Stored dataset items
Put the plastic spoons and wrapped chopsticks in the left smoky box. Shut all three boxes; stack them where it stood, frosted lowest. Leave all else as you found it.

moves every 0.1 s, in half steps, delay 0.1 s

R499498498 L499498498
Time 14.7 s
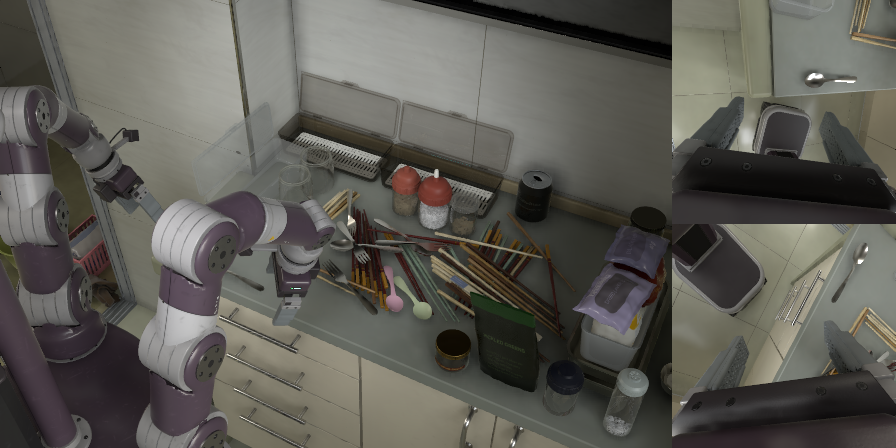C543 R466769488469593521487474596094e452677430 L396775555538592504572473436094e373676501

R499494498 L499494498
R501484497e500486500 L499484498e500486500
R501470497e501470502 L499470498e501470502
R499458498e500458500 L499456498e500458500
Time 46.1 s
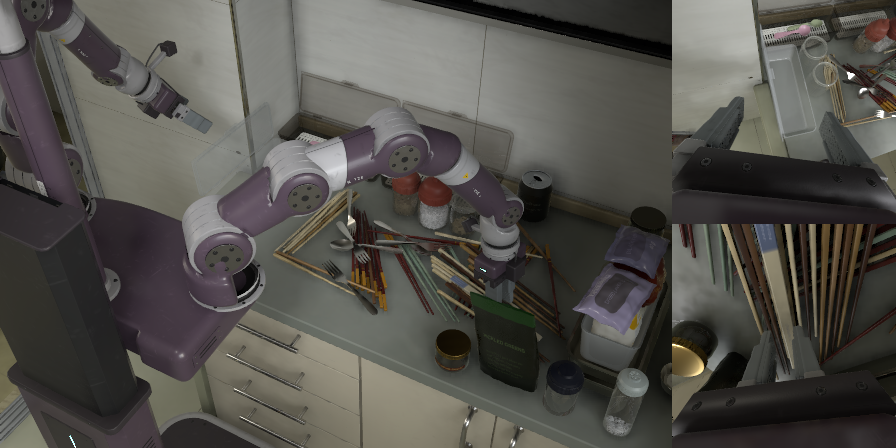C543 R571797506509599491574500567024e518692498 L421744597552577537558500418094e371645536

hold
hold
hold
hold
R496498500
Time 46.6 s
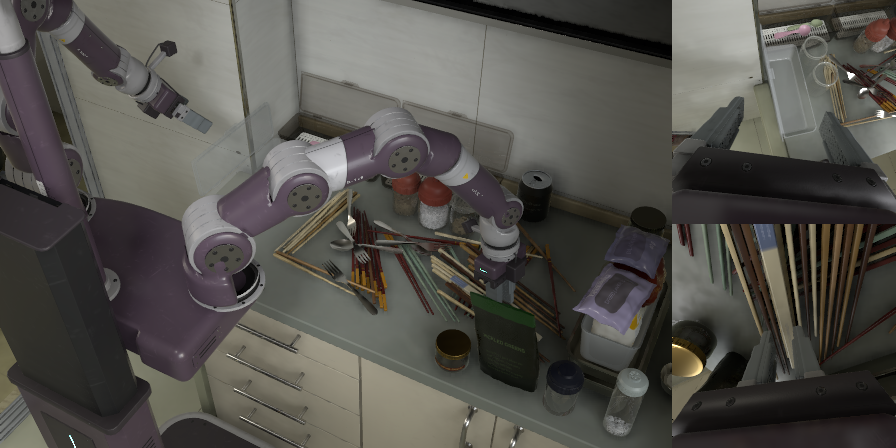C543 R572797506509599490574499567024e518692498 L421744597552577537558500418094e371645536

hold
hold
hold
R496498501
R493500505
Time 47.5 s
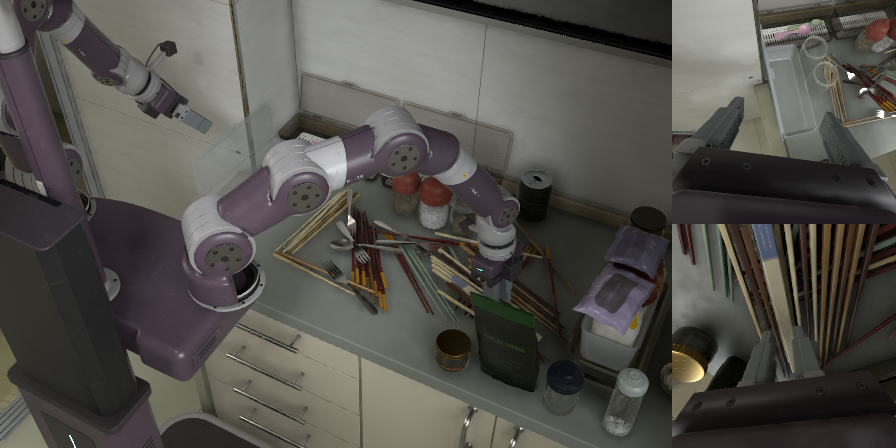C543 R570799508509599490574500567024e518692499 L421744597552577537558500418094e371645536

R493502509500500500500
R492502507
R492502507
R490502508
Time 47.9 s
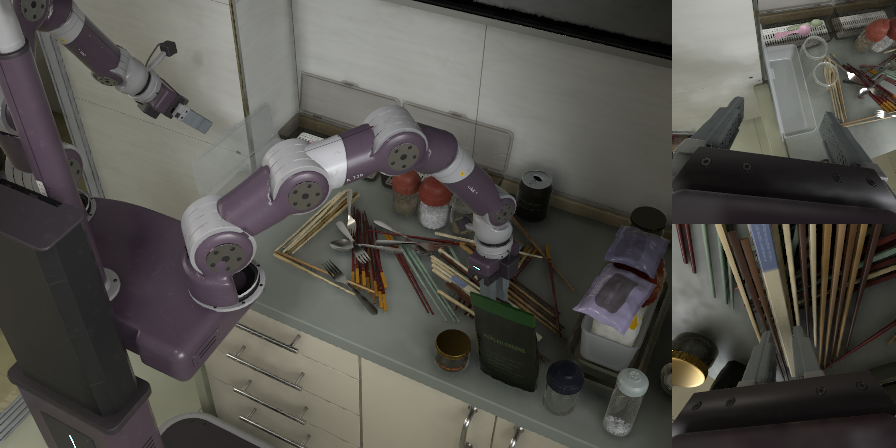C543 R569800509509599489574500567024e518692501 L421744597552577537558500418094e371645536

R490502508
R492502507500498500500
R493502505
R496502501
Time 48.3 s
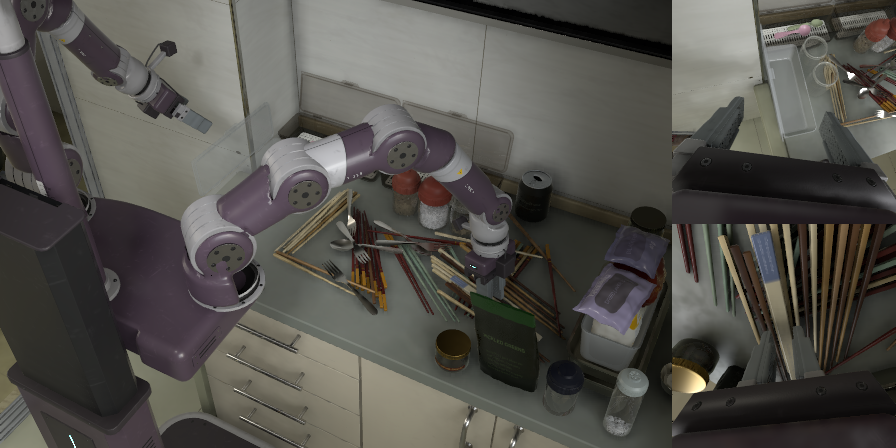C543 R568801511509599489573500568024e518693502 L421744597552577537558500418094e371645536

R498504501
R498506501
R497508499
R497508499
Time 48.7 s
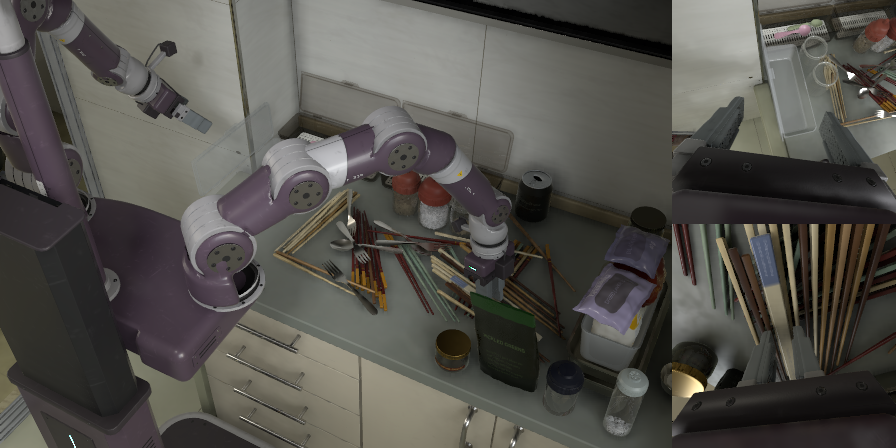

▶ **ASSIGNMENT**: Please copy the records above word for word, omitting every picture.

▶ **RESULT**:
Put the plastic spoons and wrapped chopsticks in the left smoky box. Shut all three boxes; stack them where it stood, frosted lowest. Leave all else as you found it.

moves every 0.1 s, in half steps, delay 0.1 s

R499498498 L499498498
Time 14.7 s
C543 R466769488469593521487474596094e452677430 L396775555538592504572473436094e373676501

R499494498 L499494498
R501484497e500486500 L499484498e500486500
R501470497e501470502 L499470498e501470502
R499458498e500458500 L499456498e500458500
Time 46.1 s
C543 R571797506509599491574500567024e518692498 L421744597552577537558500418094e371645536

hold
hold
hold
hold
R496498500
Time 46.6 s
C543 R572797506509599490574499567024e518692498 L421744597552577537558500418094e371645536

hold
hold
hold
R496498501
R493500505
Time 47.5 s
C543 R570799508509599490574500567024e518692499 L421744597552577537558500418094e371645536

R493502509500500500500
R492502507
R492502507
R490502508
Time 47.9 s
C543 R569800509509599489574500567024e518692501 L421744597552577537558500418094e371645536

R490502508
R492502507500498500500
R493502505
R496502501
Time 48.3 s
C543 R568801511509599489573500568024e518693502 L421744597552577537558500418094e371645536

R498504501
R498506501
R497508499
R497508499
Time 48.7 s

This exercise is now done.